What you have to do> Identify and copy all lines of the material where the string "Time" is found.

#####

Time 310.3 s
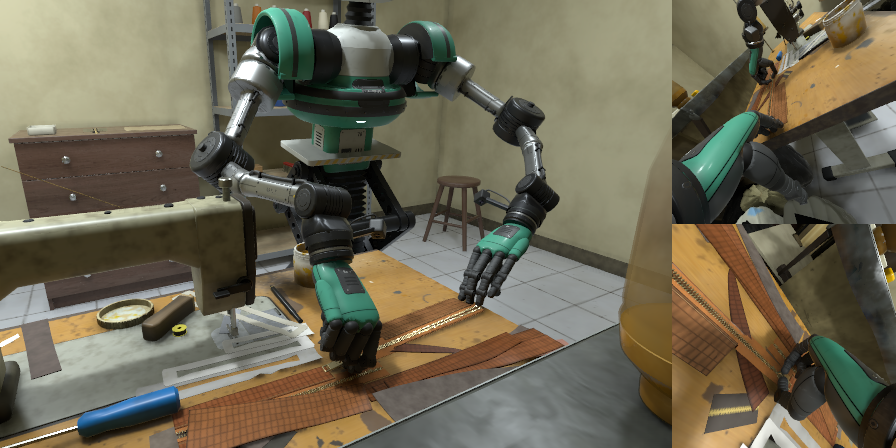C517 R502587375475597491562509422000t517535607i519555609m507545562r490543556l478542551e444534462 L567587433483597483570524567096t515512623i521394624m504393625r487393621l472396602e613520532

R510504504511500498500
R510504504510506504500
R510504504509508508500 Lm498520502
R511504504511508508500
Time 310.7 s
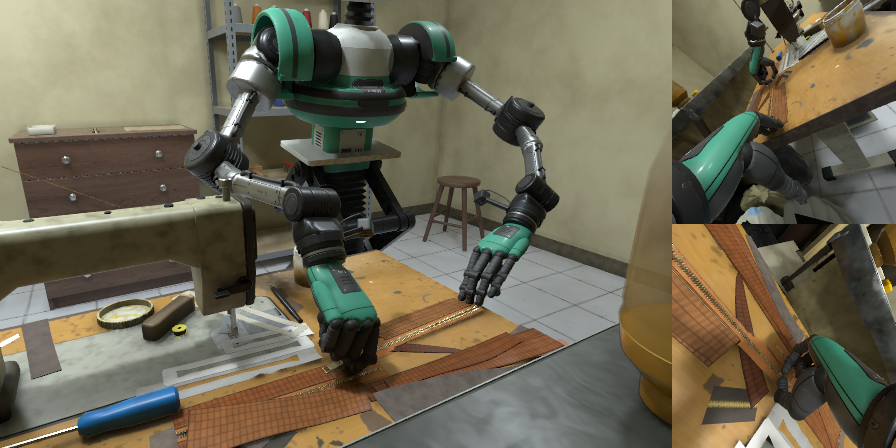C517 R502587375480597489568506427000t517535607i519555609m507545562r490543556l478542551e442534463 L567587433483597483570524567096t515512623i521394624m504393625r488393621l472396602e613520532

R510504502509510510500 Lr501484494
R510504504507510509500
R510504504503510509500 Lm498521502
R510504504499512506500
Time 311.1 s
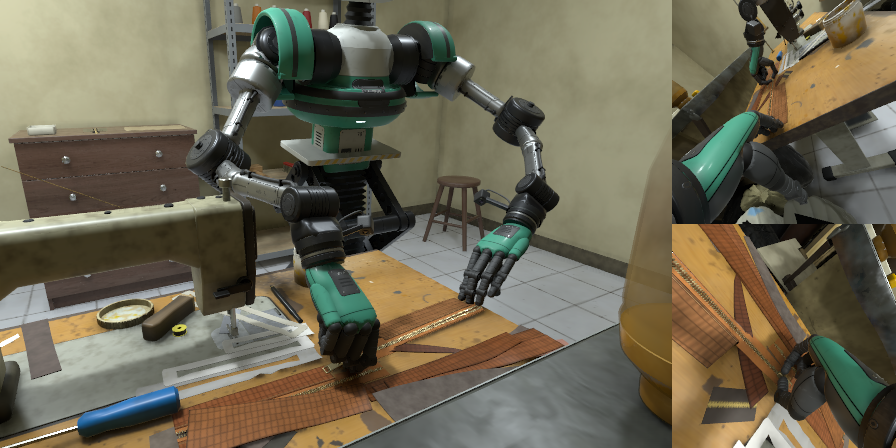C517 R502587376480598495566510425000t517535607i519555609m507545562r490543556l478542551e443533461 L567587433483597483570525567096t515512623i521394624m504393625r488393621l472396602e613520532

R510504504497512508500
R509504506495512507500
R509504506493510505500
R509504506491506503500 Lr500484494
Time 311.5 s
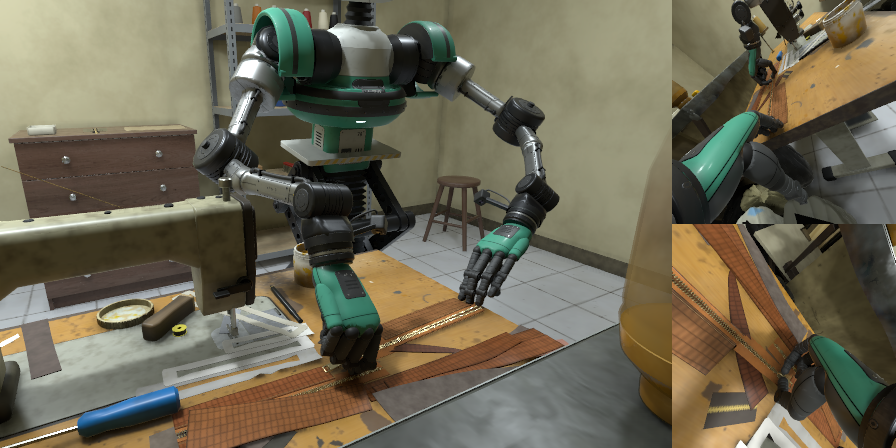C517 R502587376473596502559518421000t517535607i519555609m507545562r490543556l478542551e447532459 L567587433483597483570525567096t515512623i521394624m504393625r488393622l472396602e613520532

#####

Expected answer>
Time 310.3 s
Time 310.7 s
Time 311.1 s
Time 311.5 s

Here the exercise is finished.